Like every other member of Congress, Ted Cruz needs to decide if he wants to participate in the process of shaping legislation which means, on occasion, supporting less than perfect outcomes or not. Make no mistake, effectiveness is not a matter of making friends, its a matter of earning professional respect. And right now, there is little to be found for the junior senator from Texas.
To date, his disdain for working with his colleagues has come through loud and clear. Cruz called the spending bill approved last week a perfect example of Washington corruption. Having voted against plenty of spending bills in my time, Im sure it was filled with billions in unnecessary spending. Calling out a bad bill is one thing, but maligning the motives of everyone who disagrees with you burns the very bridges needed to get anything done in the future.
Theres also nothing new in the idea of being a Senate maverick. John McCain has employed that approach more effectively than anyone. To his credit, however, McCain never loses sight of the most fundamental aspects of crafting legislation: At the end of the day, you need to be able to strike a deal and you need to have someone willing to work with you at the table.
It appears the Texans inspiration comes not from McCain but his 2008 running mate. Cruz has become the Sarah Palin of the Senate, going rogue and insisting hes the only one speaking truth to power. That may work in a governors office or on a talk show but not on the Senate floor. Then again, it may not matter. President Obama proved you dont have to be an effective senator to succeed in Washington. He may be Teds real role model after all.

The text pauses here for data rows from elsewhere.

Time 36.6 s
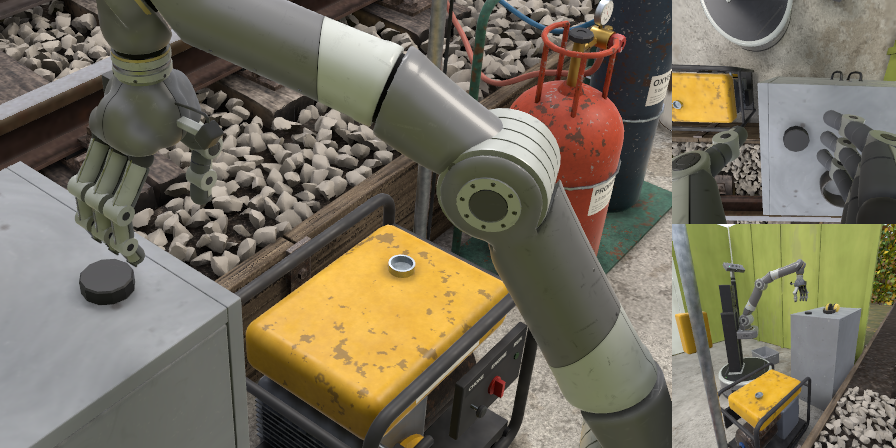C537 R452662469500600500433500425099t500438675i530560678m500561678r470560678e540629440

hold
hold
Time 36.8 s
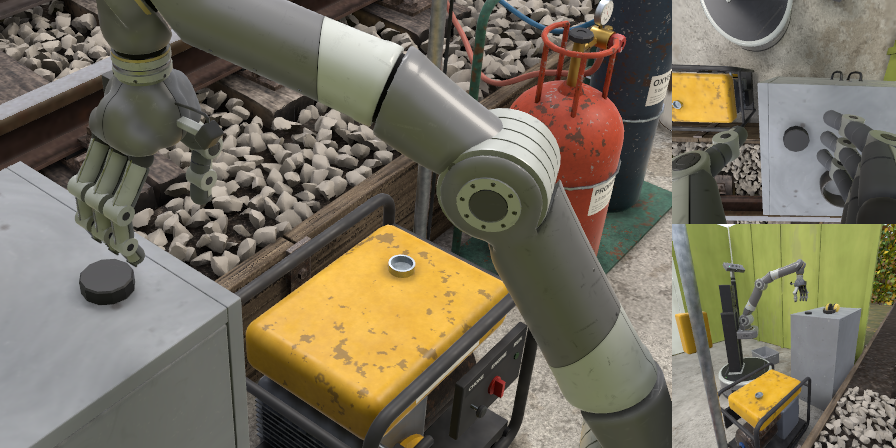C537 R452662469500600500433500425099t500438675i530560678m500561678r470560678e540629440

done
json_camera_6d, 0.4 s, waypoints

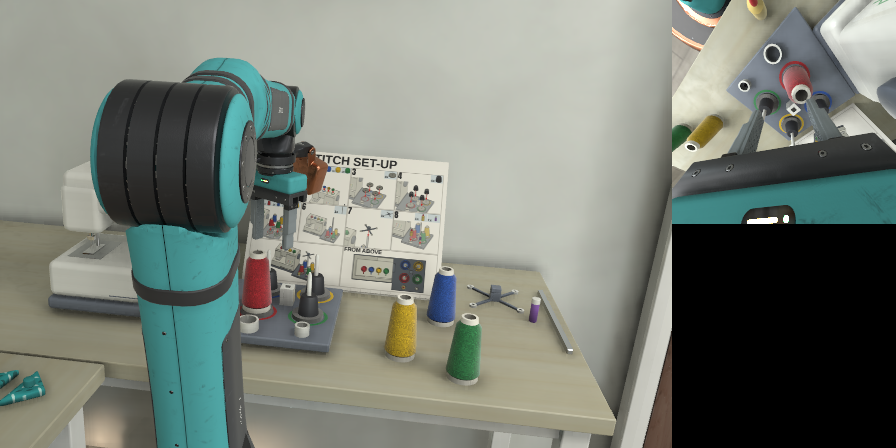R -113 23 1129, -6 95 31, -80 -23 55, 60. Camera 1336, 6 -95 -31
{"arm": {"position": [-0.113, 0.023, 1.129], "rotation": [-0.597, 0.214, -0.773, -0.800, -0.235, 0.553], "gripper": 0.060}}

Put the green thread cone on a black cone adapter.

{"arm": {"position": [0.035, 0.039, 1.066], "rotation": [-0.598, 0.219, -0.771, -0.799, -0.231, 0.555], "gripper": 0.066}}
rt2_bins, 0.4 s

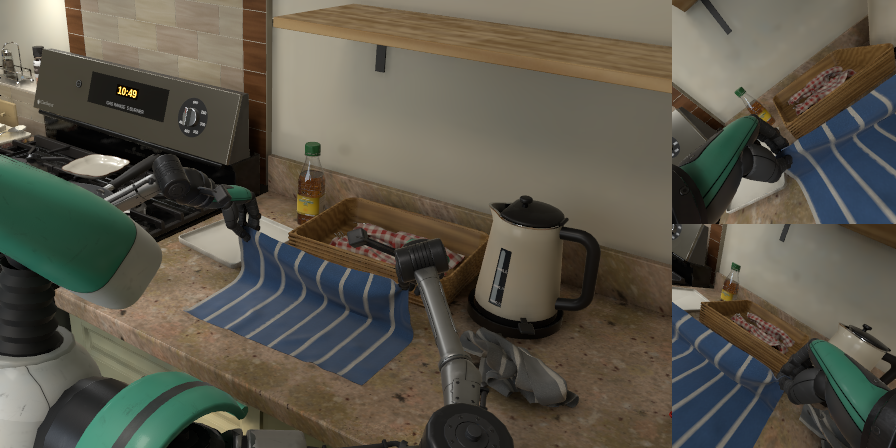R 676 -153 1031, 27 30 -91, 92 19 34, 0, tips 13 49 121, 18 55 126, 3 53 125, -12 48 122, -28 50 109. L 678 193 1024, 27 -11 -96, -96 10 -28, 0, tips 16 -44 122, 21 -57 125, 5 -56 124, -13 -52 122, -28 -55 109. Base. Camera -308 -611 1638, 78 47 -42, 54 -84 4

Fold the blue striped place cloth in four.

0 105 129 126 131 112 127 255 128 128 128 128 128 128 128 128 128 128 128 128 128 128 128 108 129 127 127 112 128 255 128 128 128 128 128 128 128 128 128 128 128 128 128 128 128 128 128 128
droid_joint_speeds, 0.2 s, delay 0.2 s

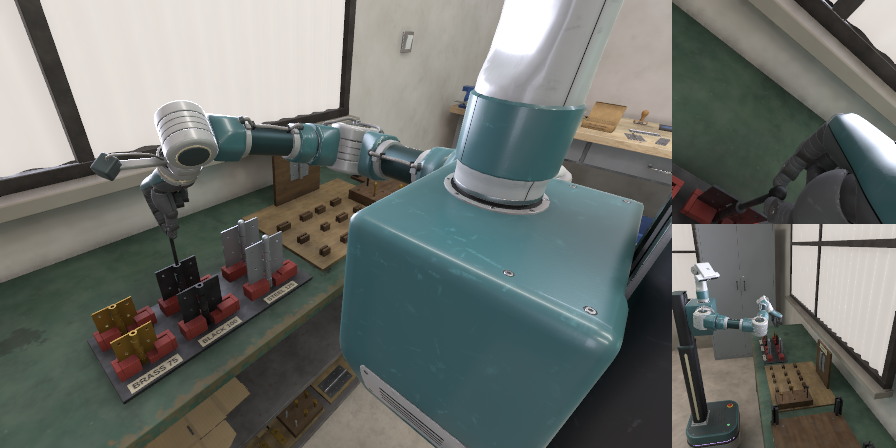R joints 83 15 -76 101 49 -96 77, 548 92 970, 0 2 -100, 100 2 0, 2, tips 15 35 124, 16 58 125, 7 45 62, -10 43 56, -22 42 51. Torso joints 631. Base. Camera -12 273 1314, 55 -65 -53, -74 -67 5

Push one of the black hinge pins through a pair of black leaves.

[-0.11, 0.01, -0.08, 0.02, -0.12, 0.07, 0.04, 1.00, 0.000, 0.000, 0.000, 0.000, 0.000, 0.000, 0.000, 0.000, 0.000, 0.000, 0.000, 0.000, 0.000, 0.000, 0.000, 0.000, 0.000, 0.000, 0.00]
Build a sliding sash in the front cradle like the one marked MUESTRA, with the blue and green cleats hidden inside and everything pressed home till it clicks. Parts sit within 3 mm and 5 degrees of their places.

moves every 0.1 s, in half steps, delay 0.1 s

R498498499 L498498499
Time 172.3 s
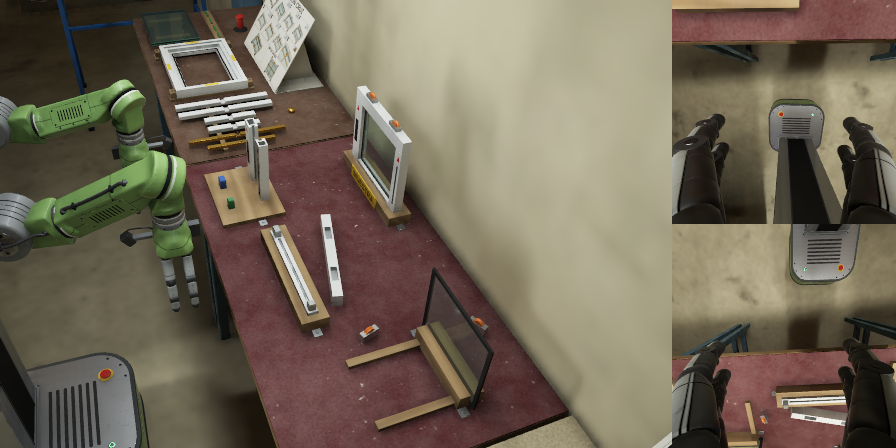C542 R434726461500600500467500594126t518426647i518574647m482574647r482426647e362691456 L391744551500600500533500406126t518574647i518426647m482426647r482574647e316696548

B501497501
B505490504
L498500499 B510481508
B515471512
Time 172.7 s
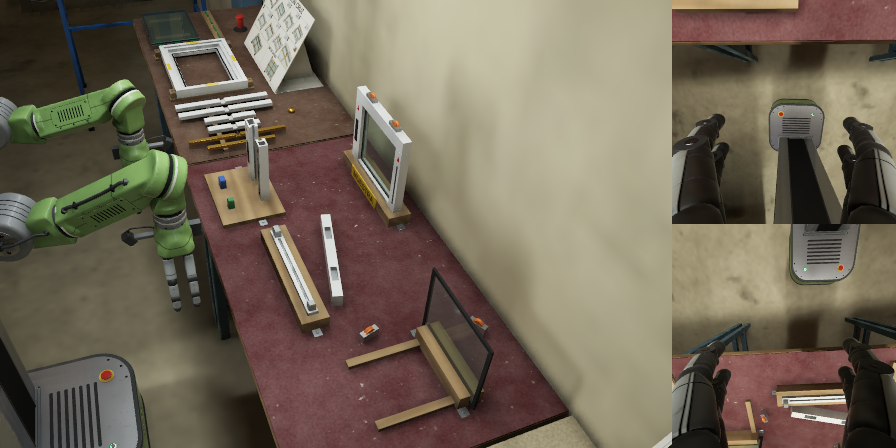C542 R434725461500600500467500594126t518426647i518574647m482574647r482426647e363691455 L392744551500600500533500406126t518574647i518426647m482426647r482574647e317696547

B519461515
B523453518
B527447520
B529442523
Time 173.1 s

Well, he at least has a washed-up has-been Senator ragging on him. Or would it be more correct to describe Sununu as a “never-was”?
Well, Johnny He doesn’t want to be an effective Senator. He wants to be an effective Conservative President. I hope to God e has the opportunity!
Sununu is still alive?
Whatev. I didn’t care 30 years ago when he was relevant. I certainly don’t care now.

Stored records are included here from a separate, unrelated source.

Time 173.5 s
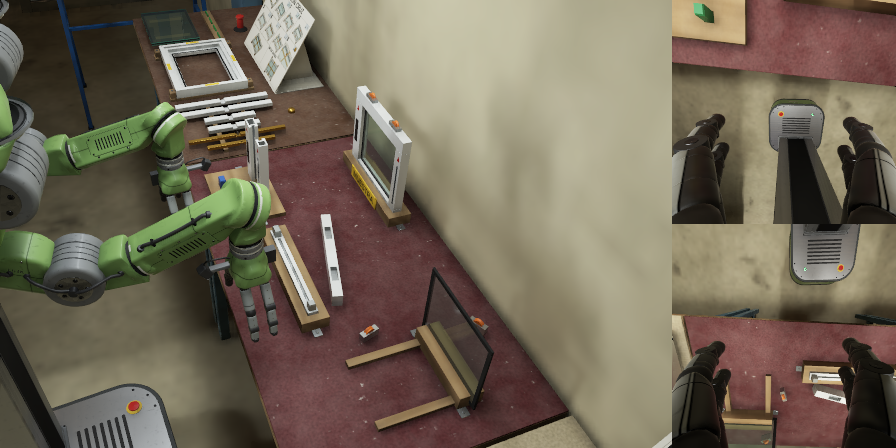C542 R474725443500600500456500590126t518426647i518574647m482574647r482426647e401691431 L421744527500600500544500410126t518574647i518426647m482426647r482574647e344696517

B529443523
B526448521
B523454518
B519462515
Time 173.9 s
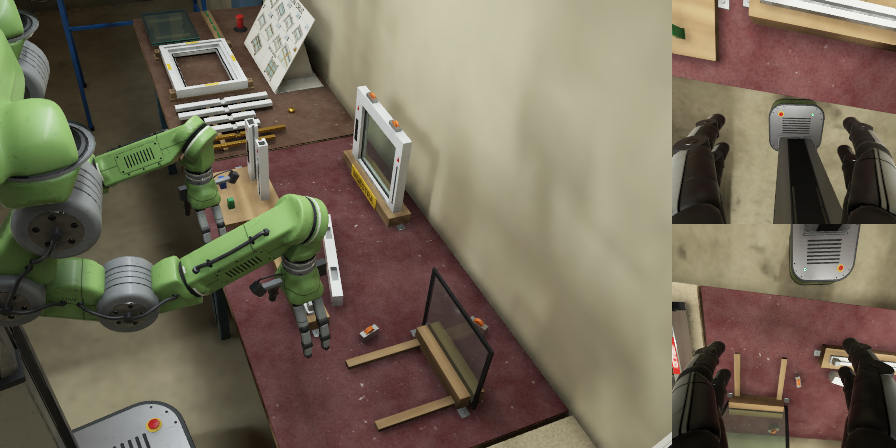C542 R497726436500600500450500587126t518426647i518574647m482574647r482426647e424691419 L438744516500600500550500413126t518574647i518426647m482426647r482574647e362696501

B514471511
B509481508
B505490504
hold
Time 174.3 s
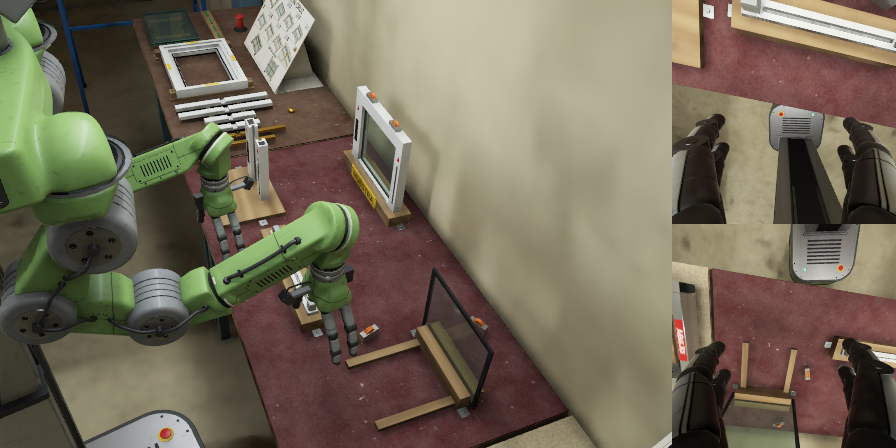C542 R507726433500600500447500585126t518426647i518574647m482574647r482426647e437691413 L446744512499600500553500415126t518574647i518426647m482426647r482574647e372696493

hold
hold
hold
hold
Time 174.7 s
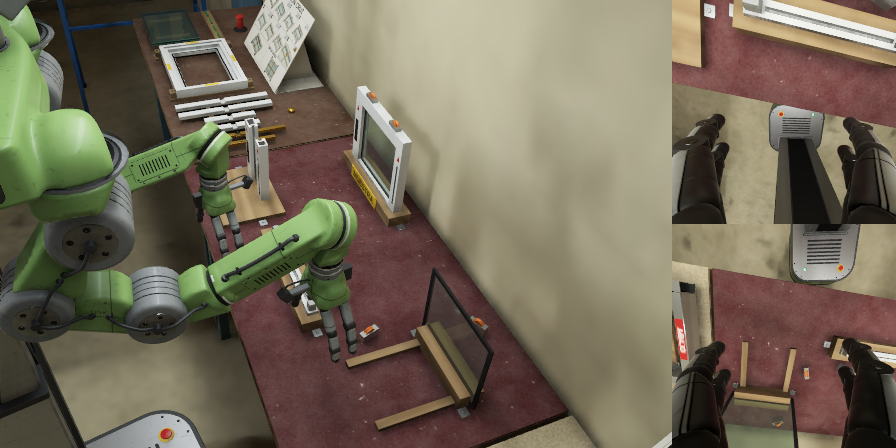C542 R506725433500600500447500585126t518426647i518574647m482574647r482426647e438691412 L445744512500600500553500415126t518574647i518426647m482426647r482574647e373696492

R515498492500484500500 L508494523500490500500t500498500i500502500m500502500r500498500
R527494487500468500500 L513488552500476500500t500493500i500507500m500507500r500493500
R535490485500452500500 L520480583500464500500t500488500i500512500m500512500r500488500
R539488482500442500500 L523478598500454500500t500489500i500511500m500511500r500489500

No, John, no he doesn't. I voted for him to stir up the moribund Senate, not pass legislation.
/johnny
These old GOP establishment hacks are simply pathetic and belong in Shady Acres retirement villages for RINO’s.
Sununu:
Are you just a fool or are you filled with evil?
Sununu is a dork.
Sununu can be good on talk shows from time to time, esposing the conservative point of view, but one should not forget that during the last big campaign, he was deep into the Mitt Romney camp.
sunumu is a pathetic, washed-up, crusty old rino. Who cares what he “says”? It was probably written since he slobbers when he speaks. Really...why don’t these old losers fade away? Have a Merry Christmas!

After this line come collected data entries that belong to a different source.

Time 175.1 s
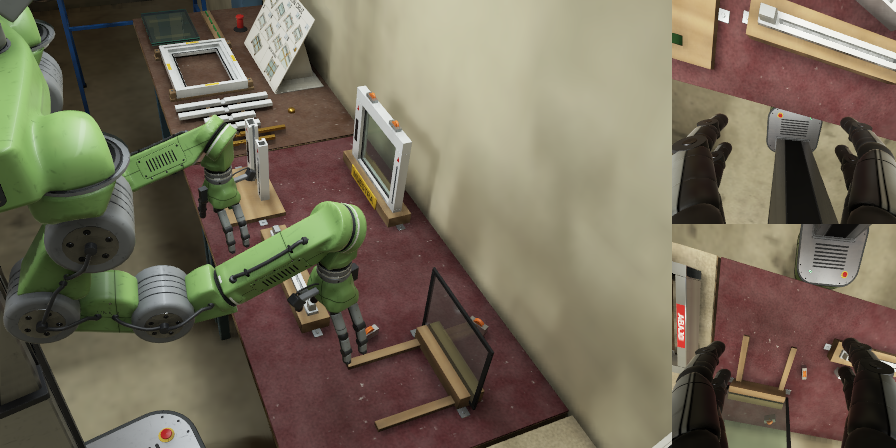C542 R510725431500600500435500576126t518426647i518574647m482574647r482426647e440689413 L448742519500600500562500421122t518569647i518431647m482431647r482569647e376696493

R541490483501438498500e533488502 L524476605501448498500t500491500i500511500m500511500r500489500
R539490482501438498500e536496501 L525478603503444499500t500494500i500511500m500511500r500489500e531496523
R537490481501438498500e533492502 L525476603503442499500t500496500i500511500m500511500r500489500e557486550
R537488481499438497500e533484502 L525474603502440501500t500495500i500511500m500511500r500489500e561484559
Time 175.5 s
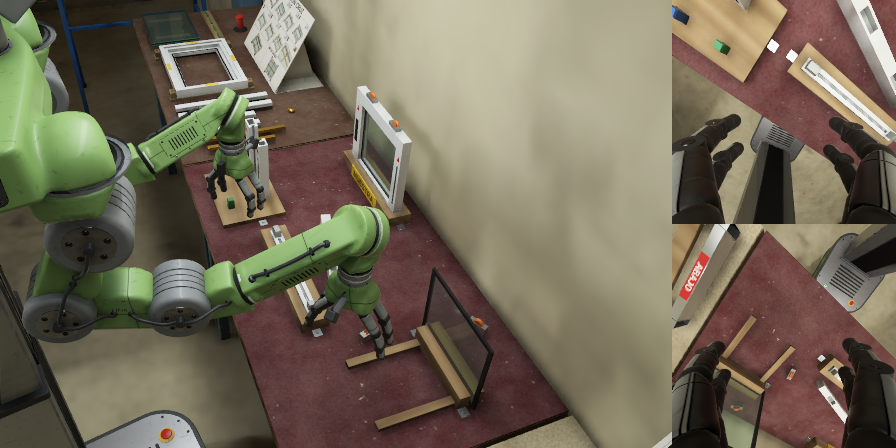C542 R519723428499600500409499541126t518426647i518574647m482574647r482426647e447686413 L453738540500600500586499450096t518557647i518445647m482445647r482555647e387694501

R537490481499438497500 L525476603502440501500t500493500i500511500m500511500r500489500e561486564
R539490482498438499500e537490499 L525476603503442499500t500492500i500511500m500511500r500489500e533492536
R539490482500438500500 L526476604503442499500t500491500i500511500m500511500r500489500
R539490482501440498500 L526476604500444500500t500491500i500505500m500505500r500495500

Yep, the ‘RATS, the RINOs, the mainstream media ... ... and the Bushes... ... will always tell you who they fear.
TED CRUZ, 2016
Let’s UNITE behind Ted early and defeat the standard “split the conservative vote” tactics.
Cruz has his eyes on the highest office in the land, not some one-out-of-a-hundred senate seat.
I’m hopping over to his PAC to give him $50 that I don’t have.
He’s setting things up in Red Hampshire for the GOP-e.
I’m cruzin with cruz!
Shut up and go away John and let those of us who care about the country do our job
precisely.
imagine that, an insider establish puke RINO saying that Ted Cruz is irrelevant. obviously the establishment pukes have serious doubts about maintaining their own political strength as it clearly dwindles outside of DC.